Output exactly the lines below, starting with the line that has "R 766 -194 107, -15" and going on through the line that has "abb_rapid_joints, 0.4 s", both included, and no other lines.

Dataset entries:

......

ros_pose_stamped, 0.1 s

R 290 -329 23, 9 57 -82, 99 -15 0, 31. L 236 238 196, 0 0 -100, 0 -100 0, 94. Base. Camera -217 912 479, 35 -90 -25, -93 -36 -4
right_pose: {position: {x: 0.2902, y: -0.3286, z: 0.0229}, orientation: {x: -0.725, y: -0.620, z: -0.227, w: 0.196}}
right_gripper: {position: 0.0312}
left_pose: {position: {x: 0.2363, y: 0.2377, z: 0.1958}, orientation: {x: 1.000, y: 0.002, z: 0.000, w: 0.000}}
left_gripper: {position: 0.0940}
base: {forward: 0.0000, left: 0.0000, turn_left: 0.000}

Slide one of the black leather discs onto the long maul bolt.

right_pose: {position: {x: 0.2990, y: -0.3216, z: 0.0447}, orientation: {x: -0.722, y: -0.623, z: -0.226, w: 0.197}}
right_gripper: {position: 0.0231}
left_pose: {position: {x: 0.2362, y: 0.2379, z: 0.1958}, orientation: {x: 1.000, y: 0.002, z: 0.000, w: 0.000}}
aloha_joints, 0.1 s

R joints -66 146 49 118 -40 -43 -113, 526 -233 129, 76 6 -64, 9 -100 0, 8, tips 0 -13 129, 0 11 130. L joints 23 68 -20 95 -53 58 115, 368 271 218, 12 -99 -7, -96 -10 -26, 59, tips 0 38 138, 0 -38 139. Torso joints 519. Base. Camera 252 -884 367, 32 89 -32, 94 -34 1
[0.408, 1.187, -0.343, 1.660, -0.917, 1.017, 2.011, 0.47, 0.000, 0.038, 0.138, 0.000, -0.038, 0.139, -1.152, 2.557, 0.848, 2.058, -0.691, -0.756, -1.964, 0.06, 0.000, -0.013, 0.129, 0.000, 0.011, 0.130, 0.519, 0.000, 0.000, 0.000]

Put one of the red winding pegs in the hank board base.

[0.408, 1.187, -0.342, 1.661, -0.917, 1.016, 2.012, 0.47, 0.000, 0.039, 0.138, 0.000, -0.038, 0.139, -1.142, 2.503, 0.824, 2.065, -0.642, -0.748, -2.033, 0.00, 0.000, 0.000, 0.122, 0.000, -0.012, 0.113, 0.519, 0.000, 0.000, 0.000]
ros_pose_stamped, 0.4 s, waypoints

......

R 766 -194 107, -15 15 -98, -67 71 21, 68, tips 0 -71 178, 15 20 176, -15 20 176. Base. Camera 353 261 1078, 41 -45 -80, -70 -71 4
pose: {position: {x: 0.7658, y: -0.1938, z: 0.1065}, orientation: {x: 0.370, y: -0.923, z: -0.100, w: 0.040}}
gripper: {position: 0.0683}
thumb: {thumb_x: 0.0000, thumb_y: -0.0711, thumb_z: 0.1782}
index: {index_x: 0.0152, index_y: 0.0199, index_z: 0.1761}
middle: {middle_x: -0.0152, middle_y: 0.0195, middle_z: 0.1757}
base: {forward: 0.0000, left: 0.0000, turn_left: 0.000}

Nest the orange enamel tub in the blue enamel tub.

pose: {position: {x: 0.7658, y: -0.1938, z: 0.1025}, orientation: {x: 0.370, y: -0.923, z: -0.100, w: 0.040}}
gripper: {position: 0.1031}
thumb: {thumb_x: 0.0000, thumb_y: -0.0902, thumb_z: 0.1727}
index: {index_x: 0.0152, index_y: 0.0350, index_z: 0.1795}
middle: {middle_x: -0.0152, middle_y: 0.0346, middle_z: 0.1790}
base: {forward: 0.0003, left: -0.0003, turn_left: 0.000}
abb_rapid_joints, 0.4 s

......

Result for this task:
R 766 -194 107, -15 15 -98, -67 71 21, 68, tips 0 -71 178, 15 20 176, -15 20 176. Base. Camera 353 261 1078, 41 -45 -80, -70 -71 4
pose: {position: {x: 0.7658, y: -0.1938, z: 0.1065}, orientation: {x: 0.370, y: -0.923, z: -0.100, w: 0.040}}
gripper: {position: 0.0683}
thumb: {thumb_x: 0.0000, thumb_y: -0.0711, thumb_z: 0.1782}
index: {index_x: 0.0152, index_y: 0.0199, index_z: 0.1761}
middle: {middle_x: -0.0152, middle_y: 0.0195, middle_z: 0.1757}
base: {forward: 0.0000, left: 0.0000, turn_left: 0.000}

Nest the orange enamel tub in the blue enamel tub.

pose: {position: {x: 0.7658, y: -0.1938, z: 0.1025}, orientation: {x: 0.370, y: -0.923, z: -0.100, w: 0.040}}
gripper: {position: 0.1031}
thumb: {thumb_x: 0.0000, thumb_y: -0.0902, thumb_z: 0.1727}
index: {index_x: 0.0152, index_y: 0.0350, index_z: 0.1795}
middle: {middle_x: -0.0152, middle_y: 0.0346, middle_z: 0.1790}
base: {forward: 0.0003, left: -0.0003, turn_left: 0.000}
abb_rapid_joints, 0.4 s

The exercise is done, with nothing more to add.